Mosses of the genus Grimmia are efficient Cd bioaccumulators in urban and peri-urban environments and can be used as a proxy for atmospheric Cd concentrations. For the first time, our results show that the Cd concentrations in acrocarpous mosses are correlated with the modeled Cd concentrations by the CHIMERE chemistry transport model in two French metropolitan areas: Paris and Lyon. The better model is a linear model with experimental errors and CHIMERE errors based on a kriging and including the variable “substrate of moss sampling”. The relationships between Cd concentrations in mosses and modeled Cd concentrations by the CHIMERE depend on some regional factors and the model developed for one metropolitan area is not fully reliable to predict the Cd observations of the other metropolitan area.
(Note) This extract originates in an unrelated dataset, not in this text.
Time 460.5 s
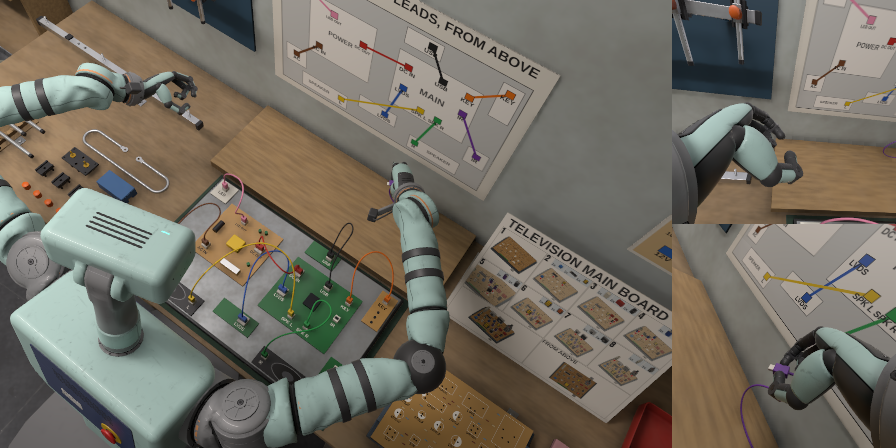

Despite the large difference in the coefficients of the model adjusted to Lyon or Paris, we obtain a consistent prediction of the level of cadmium present in the moss. However, in addition to the difference in coefficients between the two cities, it seems reasonable to think that this model can only be applied to large cities, where cadmium pollution is quite high, as is the case for Lyon and Paris. In rural areas, for example, initial investigations led us to believe that there was no such link on this scale. Studies in other urban and peri-urban areas would provide a better understanding of the regional variability of the models. Finally, it would be interesting to develop similar models for other elements modeled by CHIMERE and analyzed in our moss samples such as As, Ni, and Hg.